I can’t help but wonder what my 20s would have been like if that opportunity to mix and interact with workmates had been denied to me and my colleagues at the time. It’s impossible to replicate group laughter as a result of practical joke or a brilliant off the cuff comment on Zoom. At the risk of revealing too much, neither can you play an impromptu game of football using a ball ingeniously constructed of bubble wrap and masking tape. Or decide to challenge your manager to a race down King Edwards St. and prove you won by referring to the security cameras. And what will become of the world series paper toss competition taking place over lunchtime with draft 3 of the report you just discarded?

The point is that when we spend so much of our lives working - work sometimes becomes and shapes our lives.

How many of our children are the result of relationships forged at work? How many of our lasting friendships and people we relied upon during the pandemic for support were ex-colleagues who became our closest friends? Aside from business benefits, we also need to think about the role that workplaces have played in forging those connections.

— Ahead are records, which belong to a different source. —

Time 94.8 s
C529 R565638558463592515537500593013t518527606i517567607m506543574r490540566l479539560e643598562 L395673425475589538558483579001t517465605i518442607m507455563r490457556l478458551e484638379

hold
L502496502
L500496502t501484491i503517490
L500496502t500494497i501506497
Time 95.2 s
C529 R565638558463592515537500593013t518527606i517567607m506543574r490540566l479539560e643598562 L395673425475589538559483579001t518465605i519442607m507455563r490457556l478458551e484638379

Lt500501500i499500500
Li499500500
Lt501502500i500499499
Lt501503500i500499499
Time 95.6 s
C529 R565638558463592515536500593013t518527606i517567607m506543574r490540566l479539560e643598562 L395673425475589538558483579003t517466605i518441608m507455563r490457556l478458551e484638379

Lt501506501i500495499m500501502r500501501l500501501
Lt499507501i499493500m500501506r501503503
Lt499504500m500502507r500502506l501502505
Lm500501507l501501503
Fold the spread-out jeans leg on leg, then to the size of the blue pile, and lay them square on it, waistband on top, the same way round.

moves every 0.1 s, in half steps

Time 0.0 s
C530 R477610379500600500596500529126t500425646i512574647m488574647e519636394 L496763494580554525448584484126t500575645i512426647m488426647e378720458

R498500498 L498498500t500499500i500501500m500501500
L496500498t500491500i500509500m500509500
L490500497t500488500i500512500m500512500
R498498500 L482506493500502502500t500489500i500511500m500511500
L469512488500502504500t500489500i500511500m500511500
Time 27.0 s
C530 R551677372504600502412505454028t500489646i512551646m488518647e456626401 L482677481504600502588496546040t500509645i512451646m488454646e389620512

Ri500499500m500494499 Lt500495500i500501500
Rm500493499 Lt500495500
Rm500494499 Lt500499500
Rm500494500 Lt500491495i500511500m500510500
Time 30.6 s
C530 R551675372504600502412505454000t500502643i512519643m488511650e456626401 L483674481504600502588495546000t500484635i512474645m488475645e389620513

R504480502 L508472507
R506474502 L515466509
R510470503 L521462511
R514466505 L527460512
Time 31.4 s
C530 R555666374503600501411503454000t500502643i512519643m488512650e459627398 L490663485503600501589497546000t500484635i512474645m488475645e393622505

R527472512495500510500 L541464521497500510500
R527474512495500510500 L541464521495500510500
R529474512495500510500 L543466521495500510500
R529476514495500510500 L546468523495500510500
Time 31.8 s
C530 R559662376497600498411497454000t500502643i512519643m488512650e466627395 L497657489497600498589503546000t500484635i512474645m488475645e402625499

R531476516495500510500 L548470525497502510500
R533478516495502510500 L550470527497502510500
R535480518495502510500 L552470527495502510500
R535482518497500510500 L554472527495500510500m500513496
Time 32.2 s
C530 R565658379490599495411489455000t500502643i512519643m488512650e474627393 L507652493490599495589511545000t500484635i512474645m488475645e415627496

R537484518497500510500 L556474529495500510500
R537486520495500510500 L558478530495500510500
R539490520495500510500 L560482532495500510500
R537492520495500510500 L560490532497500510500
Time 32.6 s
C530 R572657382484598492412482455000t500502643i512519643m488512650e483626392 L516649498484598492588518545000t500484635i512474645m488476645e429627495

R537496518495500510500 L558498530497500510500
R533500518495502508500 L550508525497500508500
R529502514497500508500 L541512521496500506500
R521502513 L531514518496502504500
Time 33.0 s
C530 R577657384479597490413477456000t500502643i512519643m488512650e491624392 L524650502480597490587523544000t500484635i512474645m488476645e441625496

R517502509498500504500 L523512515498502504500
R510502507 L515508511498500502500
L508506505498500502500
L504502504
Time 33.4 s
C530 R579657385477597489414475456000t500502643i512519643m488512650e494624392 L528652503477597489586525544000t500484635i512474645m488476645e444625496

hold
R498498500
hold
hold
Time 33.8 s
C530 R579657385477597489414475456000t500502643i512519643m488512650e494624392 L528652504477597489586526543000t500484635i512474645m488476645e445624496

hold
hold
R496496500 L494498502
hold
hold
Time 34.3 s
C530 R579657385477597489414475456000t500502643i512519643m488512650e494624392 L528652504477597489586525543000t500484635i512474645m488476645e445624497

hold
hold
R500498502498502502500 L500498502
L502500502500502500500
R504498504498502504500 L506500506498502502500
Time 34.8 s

Sure, we’ve probably all had our fill of workplaces that we did not want to attend for one reason or another, but I think the focus should be on removing those aspects of the workplace that seem to be a barrier for so many people rather than abandoning the concept altogether.

 

I think the focus should be on removing those aspects of the workplace that seem to be a barrier for so many people rather than abandoning the concept altogether.

 

 

I'm not suggesting there aren't huge benefits to hybrid working, but perhaps we need a slight re-think as we go from remote, to hybrid, to workplaces that are actually attractive places to be. Not just through a lick of paint or by providing comfy sofas (though physical space is obviously important), but by seeking to remove the reasons why the office can become an unattractive proposition and by creating cultures where everyone benefits from the opportunities that personal connections with our colleagues afford. From there, the organisational benefits will necessarily follow.

Let’s not write off the workplace so soon - it’s given a lot to a lot of us.